Future PTM researchers will not need to predetermine the fragmentation approach or energy levels, says Andreas Huhmer. Credit: Thermo Fisher Scientific

Quantifying PTMs from the peptide fragmentation pattern lets scientists “get a tighter look” at where a PTM is localized and allows them to resolve two different forms of a peptide modified by PTMs, Hunter says. The use of intact peptide mass in PTM analysis has shortcomings, as there may be more than one site where the modification can occur, says Seymour. “You need the fragmentation information to localize the modification where this ambiguity exists,” he says.

Advanced mass spectrometry fragmentation, such as collision-induced dissociation and electron-transfer dissociation (ETD), has improved the efficiency of obtaining the amino acid sequence of proteins and finding modification sites. Although ETD can be well suited for specific PTMs, AB Sciex's instruments are all based on collision-induced fragmentation, which is “generically useful” for studying peptides, including those with PTMs, says Hunter.

To enable comprehensive mapping of modifications to particular amino acids in a protein, AB Sciex fosters academic collaborations in the area of algorithm development, Hunter says. Researchers will be able to transfer their data from the company's software into open-source tools. When possible, data converters and other tools will be provided to let them do so.

She believes SWATH simplifies running the mass spectrometer's acquisition mode. The approach makes PTM analysis more accessible to labs. “You don't have to be an MS expert to collect the data,” she says.

Ease of use is also a focus at Thermo Fisher Scientific, says Andreas Huhmer, who is the company's 'omics marketing director. Mass spectrometer vendors compete to deliver precision measurement to scientists, quantifying proteins down to a mass error of 10 parts per million. Given that adding a single phosphate group to a 100,000-dalton protein changes its mass by only around 80 daltons, that precision is required in PTM research, he says.

The company's Orbitrap offers high resolution at low mass-to-charge (m/z) ratios, but the resolution “falls off as it gets to higher m/z,” whereas the time-of-flight analyzer is better at higher m/z, Huhmer says.
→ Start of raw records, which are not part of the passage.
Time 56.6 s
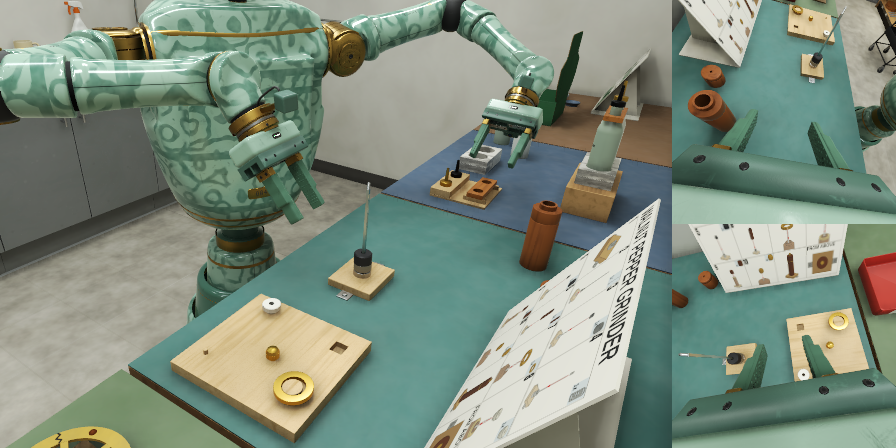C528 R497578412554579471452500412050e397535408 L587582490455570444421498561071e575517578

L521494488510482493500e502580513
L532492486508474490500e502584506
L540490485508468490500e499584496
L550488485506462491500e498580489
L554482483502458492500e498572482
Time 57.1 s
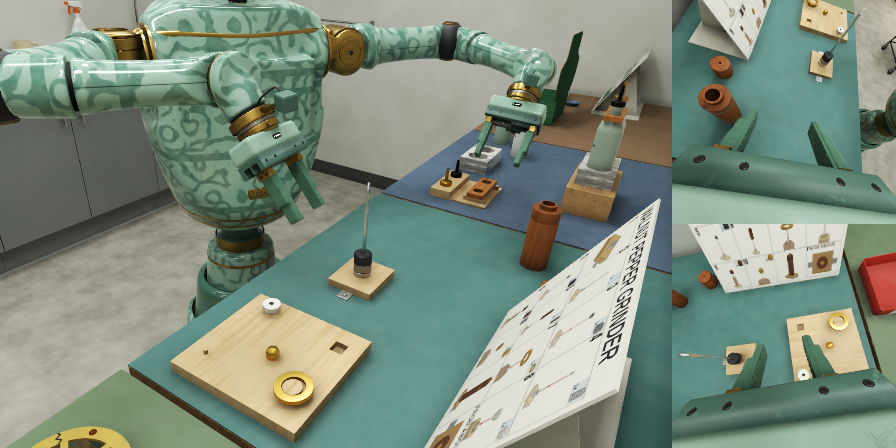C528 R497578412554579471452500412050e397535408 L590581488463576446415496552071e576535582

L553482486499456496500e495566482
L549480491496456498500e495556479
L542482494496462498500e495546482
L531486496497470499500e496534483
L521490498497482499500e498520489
In his view though, the Orbitrap offers higher resolution overall than time-of-flight analyzers. His team wants to help apply these methods because peptide enrichment in mass spectrometry calls for a buffer that must become volatile. “If it doesn't, it will just clog up the instrument and you will have a million-dollar instrument just sitting there doing nothing,” Huhmer says.
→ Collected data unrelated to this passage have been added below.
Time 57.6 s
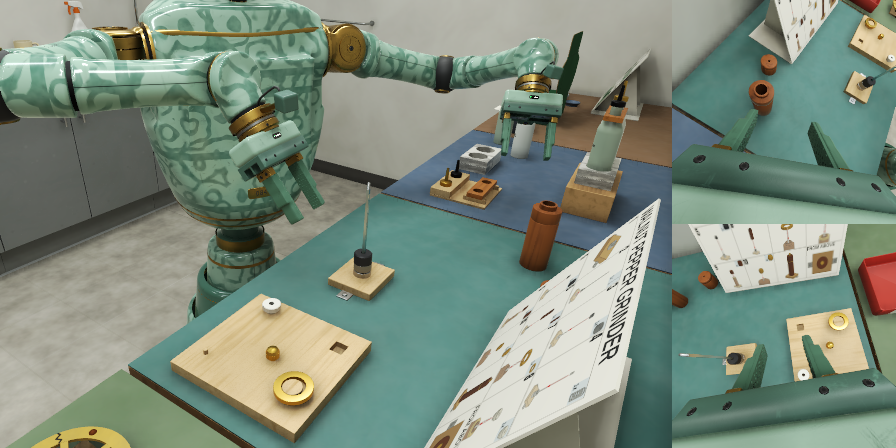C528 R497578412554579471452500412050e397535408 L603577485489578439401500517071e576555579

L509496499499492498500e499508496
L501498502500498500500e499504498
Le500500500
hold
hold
The fragmentation approach used to characterize PTMs also matters. For example, when the standard collision-induced dissociation fragmentation approach is applied to a peptide modified by a phosphate group, the phosphate group pops off. “You have no idea where that thing came from because the peptide itself hasn't fragmented,” he says. A researcher will not know which amino acid has been modified.

Huhmer says Thermo Fisher Scientific's instruments are well suited to PTM analysis due to the ETD functionality built into its mass spectrometers since 2006, a method developed in Don Hunt's lab at the University of Virginia. “It was very clear it was a breakthrough in terms of analyzing PTMs, and we made the decision to invest in that and build that,” Huhmer says.

With this technique, the peptide fragments in a way that preserves the position of the phosphate group. “It has changed the way people can look at many, many, many of these phosphorylation events,” he says, and at other labile modifications. Although other vendors offer ETD, he feels Thermo's implementation is the most practical.

While working toward making its instrument “smart enough to decide what to do when it has a complex sample that has lots of PTMs,” his company also cultivates academic collaborations, which are intensifying in the area of algorithm development, he says. A future PTM researcher will not need to predetermine the fragmentation approach or energy levels. “You tell the instrument, 'I am going to do a phosphopeptide,' and the instrument knows, 'Oh, I need to watch out for these things, and then, when I see them, I need to act in a particular way,'” says Huhmer.